Currer ‘tis time thou wert to Ireland gone
Thy utmost Rate is here but Half-a-Crown
Ask Turner if thou art not fulsome grown.

p. 309 Silvio, Page to Laura Lucretia. (Dramatis Personae.) I have added ‘Silvio’ to the list of actors as he enters according to the stage directions, Act i, 1, and elsewhere. Julio in the same scene refers to him, and Laura Lucretia several times addresses him during the play. Act ii, 1, &c. In Act v, however, he is manifestly confused with Sabina. Laura gives Silvio certain instructions, he approaches Galliard, and his lines have speech-prefix ‘Sab.’ In the following scene the direction is ’.nter Silvio’ and his speech is given to Sabina, Laura moreover addressing him as Sabina. I have no doubt that this confusion existed in Mrs. Behn’s MS.

p. 315 Medices Villa. The Villa Medici was erected in 1540 by Annibale Lippi. The gardens are famous for their beauty. From the avenue of evergreen-oaks with a fountain before the Villa can be obtained a celebrated view of St. Peter’s.

p. 317 I may chance to turn her. Mr. Tickletext was much of the opinion of the celebrated casuist Bauny, who, in his Theologia Moralis, tractatus iv, De Poenitentia, quaestio 14, writes: ‘Licitum est cuilibet lupanar ingredi ad odium peccati ingerendum meretricibus, etsi metus sit, et vero etiam verisimilitudo non parva se peccaturum eo quod malo suo saepe sit expertus, blandis se muliercularum sermonibus flecci solitum ad libidinem.’

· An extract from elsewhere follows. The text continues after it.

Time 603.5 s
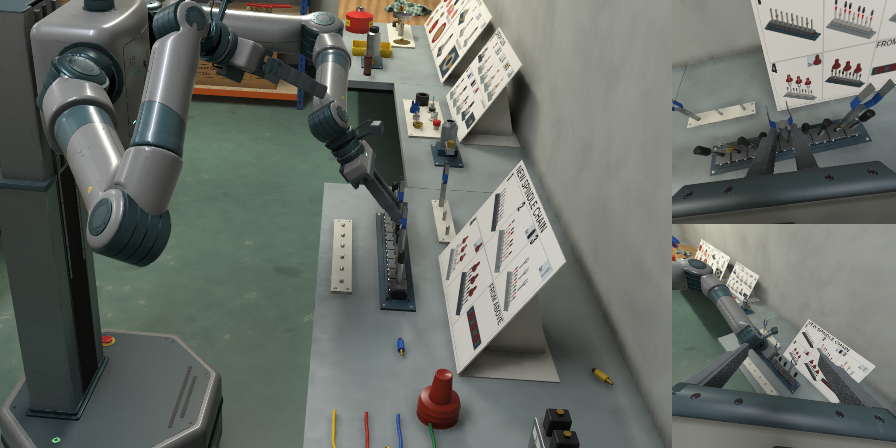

p. 319 Amorous Twire. Twire—a sly, saucy glance; a leer. cf. Etheridge’s The Man of Mode (1676), Act iii, III, Harriet. ‘I abominate … the affected smiles, the silly By-words, and amorous Tweers in passing.’ The verb ‘to twire’ occurs in Shakespeare’s Sonnets, xxviii, 12, and frequently elsewhere.

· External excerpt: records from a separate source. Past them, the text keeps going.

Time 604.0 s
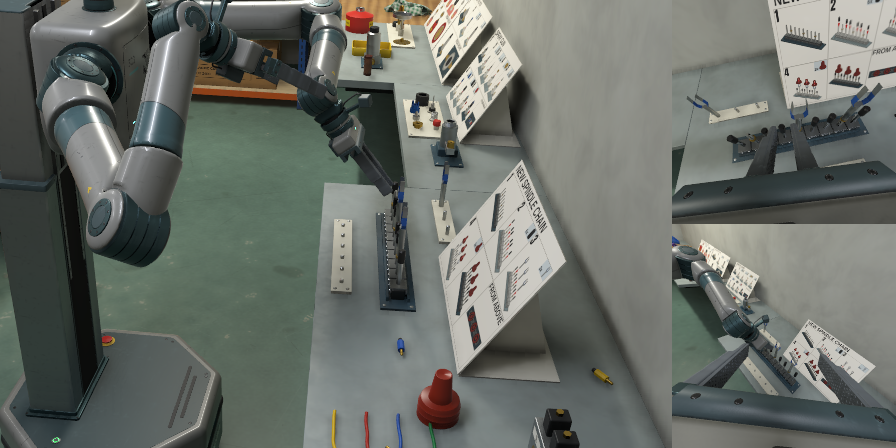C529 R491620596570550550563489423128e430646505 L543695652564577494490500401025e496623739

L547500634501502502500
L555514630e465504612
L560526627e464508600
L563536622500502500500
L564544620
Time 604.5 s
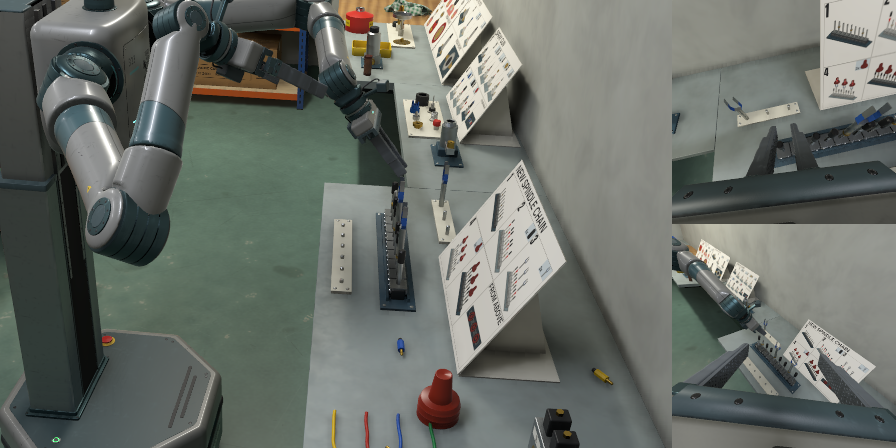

p. 320 Hogan-Mogan. A popular corruption, or rather perversion, of the Dutch Hoogmogend-heiden, ‘High Mightinesses’, the title of the States-General. In a transferred manner it is used as a humorous or Contemptuous adjective of those affecting grandeur and show; ‘high and mighty.’ The phrase is common. Needham, Mercurius Pragmaticus, No. 7 (1648), speaks of the ‘Hogan Mogan States of Westminster’. Tom Brown (1704), Works (1760), Vol. IV, lashes ‘hogan-mogan generals’.

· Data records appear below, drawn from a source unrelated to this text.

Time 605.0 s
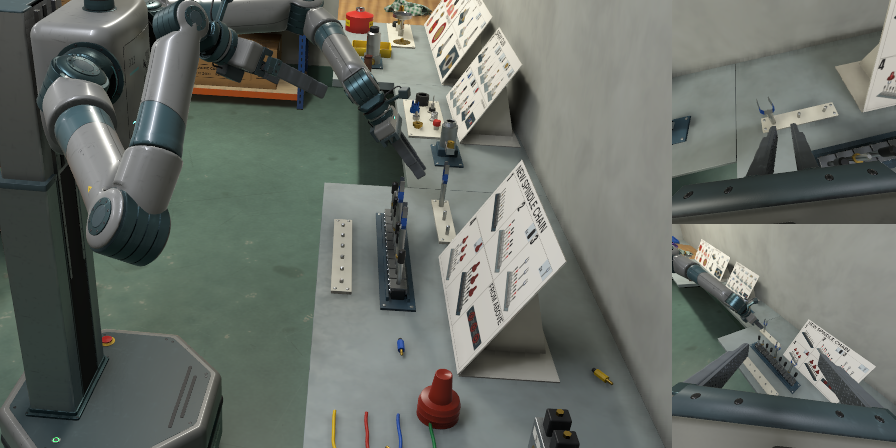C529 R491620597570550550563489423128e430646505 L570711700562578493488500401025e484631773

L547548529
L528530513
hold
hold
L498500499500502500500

p. 330 Pusilage. French pucelage; virginity; maidenhead. 1724 reading ’.upilage’ misses the whole point and comes near making nonsense of the passage. cf. Otway’s The Poets Complaint of his Muse (4to, 1680), v-vi:

No pair so happy as my Muse and I.
Ne’er was young lover half so fond,
When first his pusilage he lost;
Or could of half my pleasure boast.

p. 322 Back-Sword. A sword with a cutting edge; or single-stick (with a basket hilt).

p. 322 Parades. ‘The lessons defensive are commonly called the parades’.—Sir W. Hope’s Compleat Fencing Master (2nd edition, 1692).